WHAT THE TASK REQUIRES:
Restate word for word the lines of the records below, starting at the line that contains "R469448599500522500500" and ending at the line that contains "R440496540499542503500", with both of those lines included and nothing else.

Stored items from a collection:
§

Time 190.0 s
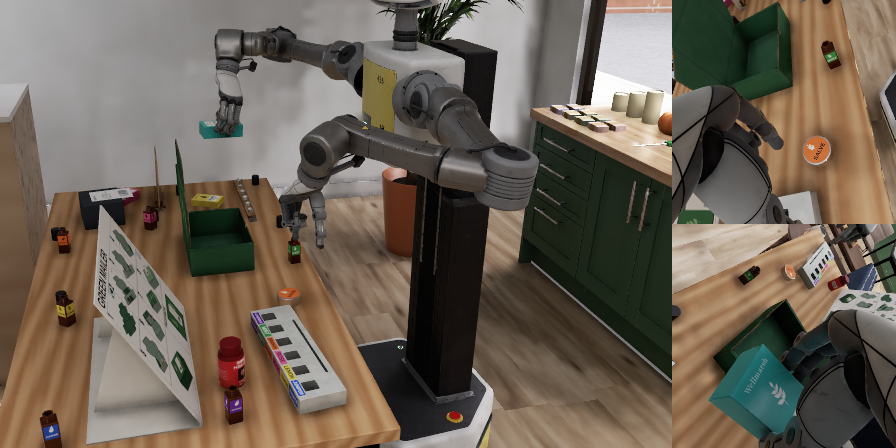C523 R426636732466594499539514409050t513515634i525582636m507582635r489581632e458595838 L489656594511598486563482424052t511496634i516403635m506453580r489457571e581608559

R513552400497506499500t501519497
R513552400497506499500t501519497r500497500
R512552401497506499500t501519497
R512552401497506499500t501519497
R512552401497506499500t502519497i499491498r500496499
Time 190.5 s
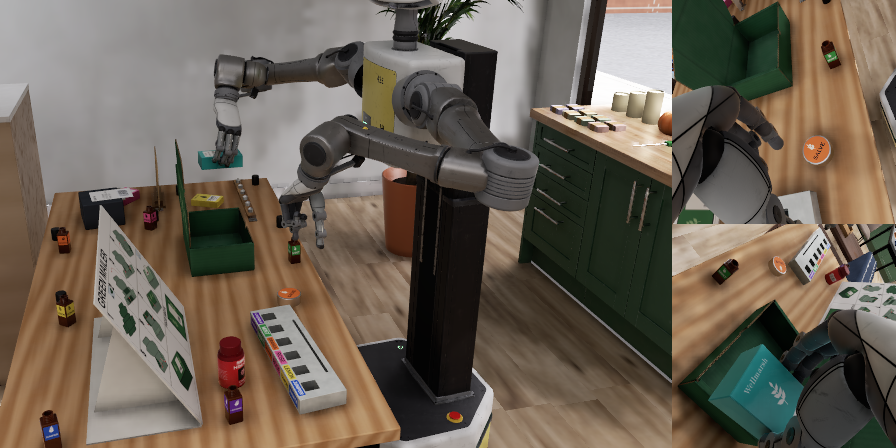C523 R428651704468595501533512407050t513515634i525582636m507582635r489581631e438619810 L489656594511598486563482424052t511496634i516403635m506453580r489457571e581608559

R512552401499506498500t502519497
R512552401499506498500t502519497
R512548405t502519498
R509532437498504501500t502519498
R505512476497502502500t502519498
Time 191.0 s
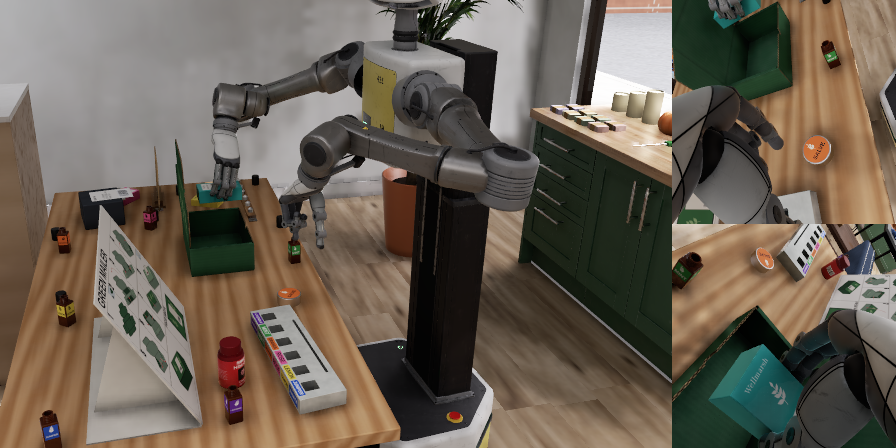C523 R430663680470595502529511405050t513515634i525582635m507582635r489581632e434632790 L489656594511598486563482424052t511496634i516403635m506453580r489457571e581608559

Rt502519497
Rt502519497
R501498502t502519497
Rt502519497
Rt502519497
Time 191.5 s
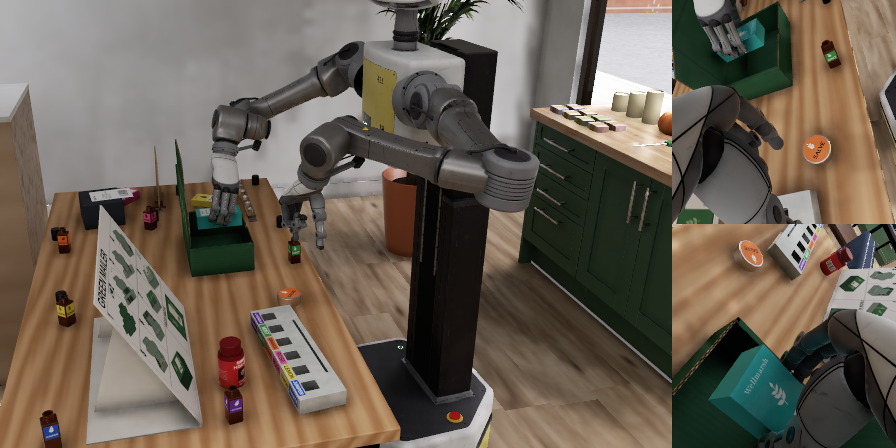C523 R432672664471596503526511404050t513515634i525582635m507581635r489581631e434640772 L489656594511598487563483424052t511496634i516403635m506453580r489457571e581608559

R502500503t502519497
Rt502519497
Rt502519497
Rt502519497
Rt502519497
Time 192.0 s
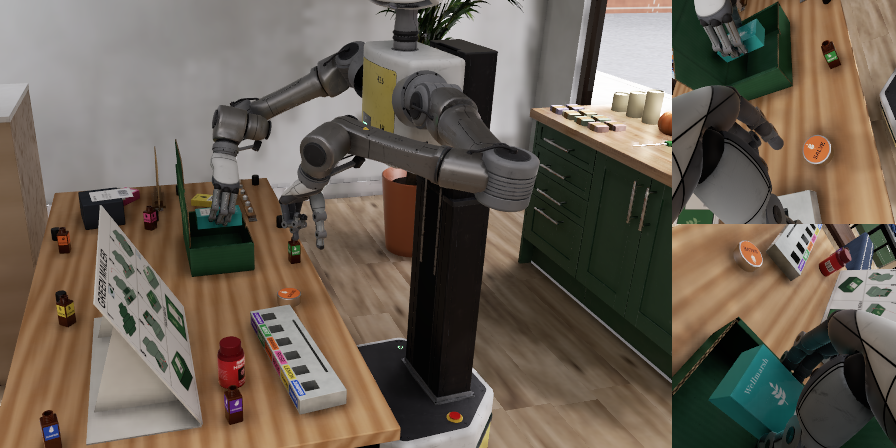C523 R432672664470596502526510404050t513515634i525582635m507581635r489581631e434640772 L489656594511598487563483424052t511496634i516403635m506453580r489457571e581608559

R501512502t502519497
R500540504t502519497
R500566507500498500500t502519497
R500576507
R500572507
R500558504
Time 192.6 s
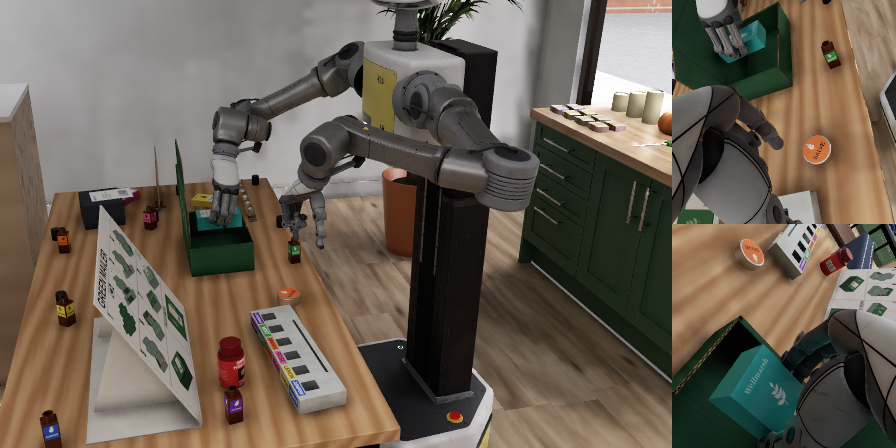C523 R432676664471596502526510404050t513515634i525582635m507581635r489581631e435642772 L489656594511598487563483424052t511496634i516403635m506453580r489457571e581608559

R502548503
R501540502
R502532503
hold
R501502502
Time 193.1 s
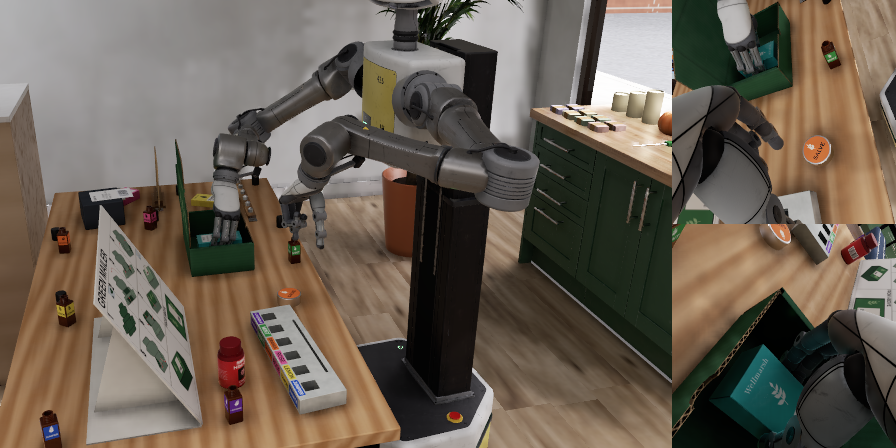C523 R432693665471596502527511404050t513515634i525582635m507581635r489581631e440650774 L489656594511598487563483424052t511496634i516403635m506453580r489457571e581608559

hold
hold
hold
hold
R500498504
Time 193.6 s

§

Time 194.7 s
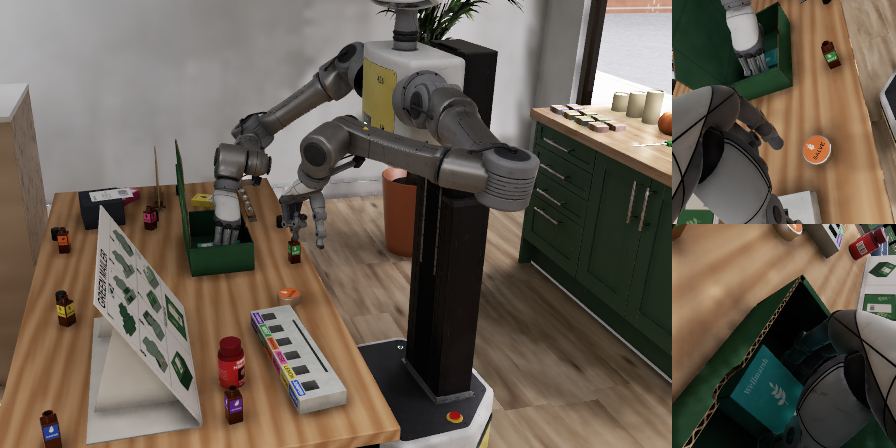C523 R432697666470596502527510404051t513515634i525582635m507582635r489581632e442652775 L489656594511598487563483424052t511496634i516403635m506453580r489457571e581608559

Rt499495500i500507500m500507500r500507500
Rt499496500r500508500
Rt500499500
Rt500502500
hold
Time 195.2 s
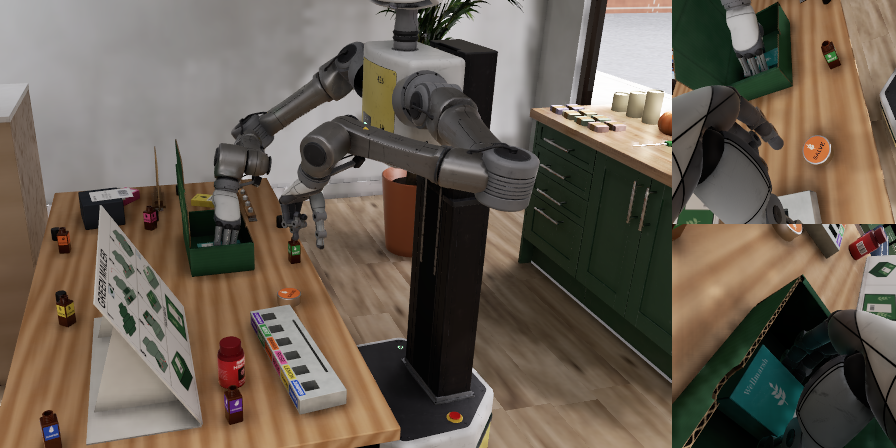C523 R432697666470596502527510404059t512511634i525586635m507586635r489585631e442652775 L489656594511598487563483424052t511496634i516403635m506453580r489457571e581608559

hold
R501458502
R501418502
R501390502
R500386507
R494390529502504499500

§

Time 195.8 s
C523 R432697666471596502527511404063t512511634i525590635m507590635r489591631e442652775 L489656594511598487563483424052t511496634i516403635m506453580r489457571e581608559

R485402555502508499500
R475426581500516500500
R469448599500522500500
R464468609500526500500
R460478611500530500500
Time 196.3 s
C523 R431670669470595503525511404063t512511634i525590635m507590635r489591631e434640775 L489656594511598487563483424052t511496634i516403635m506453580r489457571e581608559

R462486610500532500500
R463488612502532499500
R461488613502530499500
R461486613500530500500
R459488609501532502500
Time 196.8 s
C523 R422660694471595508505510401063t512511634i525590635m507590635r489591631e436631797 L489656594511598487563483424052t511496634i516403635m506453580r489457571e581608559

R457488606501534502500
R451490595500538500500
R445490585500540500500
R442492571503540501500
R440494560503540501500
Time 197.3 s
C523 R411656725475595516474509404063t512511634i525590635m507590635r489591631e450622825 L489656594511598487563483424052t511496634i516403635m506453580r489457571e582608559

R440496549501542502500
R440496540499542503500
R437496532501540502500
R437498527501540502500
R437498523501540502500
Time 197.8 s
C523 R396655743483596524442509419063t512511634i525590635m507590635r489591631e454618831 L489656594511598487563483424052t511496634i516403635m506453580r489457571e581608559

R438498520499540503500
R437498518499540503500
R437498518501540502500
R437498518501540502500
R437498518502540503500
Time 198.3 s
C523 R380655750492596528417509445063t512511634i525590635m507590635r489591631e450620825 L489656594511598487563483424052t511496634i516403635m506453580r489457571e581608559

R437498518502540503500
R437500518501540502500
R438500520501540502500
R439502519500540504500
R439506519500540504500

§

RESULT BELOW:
R469448599500522500500
R464468609500526500500
R460478611500530500500
Time 196.3 s
C523 R431670669470595503525511404063t512511634i525590635m507590635r489591631e434640775 L489656594511598487563483424052t511496634i516403635m506453580r489457571e581608559

R462486610500532500500
R463488612502532499500
R461488613502530499500
R461486613500530500500
R459488609501532502500
Time 196.8 s
C523 R422660694471595508505510401063t512511634i525590635m507590635r489591631e436631797 L489656594511598487563483424052t511496634i516403635m506453580r489457571e581608559

R457488606501534502500
R451490595500538500500
R445490585500540500500
R442492571503540501500
R440494560503540501500
Time 197.3 s
C523 R411656725475595516474509404063t512511634i525590635m507590635r489591631e450622825 L489656594511598487563483424052t511496634i516403635m506453580r489457571e582608559

R440496549501542502500
R440496540499542503500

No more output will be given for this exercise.